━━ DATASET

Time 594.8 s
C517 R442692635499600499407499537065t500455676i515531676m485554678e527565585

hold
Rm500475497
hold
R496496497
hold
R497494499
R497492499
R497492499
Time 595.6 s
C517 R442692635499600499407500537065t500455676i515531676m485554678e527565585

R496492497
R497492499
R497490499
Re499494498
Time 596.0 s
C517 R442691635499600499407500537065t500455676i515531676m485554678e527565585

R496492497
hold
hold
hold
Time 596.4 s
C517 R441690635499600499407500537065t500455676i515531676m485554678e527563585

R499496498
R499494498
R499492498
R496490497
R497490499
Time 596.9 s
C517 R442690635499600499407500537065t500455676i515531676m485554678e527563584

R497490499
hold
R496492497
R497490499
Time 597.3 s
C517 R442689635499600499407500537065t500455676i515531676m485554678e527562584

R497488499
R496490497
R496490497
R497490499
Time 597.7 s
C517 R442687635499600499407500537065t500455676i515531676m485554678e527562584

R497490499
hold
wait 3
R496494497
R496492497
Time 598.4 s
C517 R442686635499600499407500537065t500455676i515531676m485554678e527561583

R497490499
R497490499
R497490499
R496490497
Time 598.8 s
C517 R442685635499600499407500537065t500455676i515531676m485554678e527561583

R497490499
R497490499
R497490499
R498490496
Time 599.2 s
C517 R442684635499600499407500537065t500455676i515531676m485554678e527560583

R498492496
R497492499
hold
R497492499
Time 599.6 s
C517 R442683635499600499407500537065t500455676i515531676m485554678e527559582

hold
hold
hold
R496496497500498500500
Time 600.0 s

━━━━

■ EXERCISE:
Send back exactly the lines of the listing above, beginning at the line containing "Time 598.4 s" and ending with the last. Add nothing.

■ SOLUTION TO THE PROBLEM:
Time 598.4 s
C517 R442686635499600499407500537065t500455676i515531676m485554678e527561583

R497490499
R497490499
R497490499
R496490497
Time 598.8 s
C517 R442685635499600499407500537065t500455676i515531676m485554678e527561583

R497490499
R497490499
R497490499
R498490496
Time 599.2 s
C517 R442684635499600499407500537065t500455676i515531676m485554678e527560583

R498492496
R497492499
hold
R497492499
Time 599.6 s
C517 R442683635499600499407500537065t500455676i515531676m485554678e527559582

hold
hold
hold
R496496497500498500500
Time 600.0 s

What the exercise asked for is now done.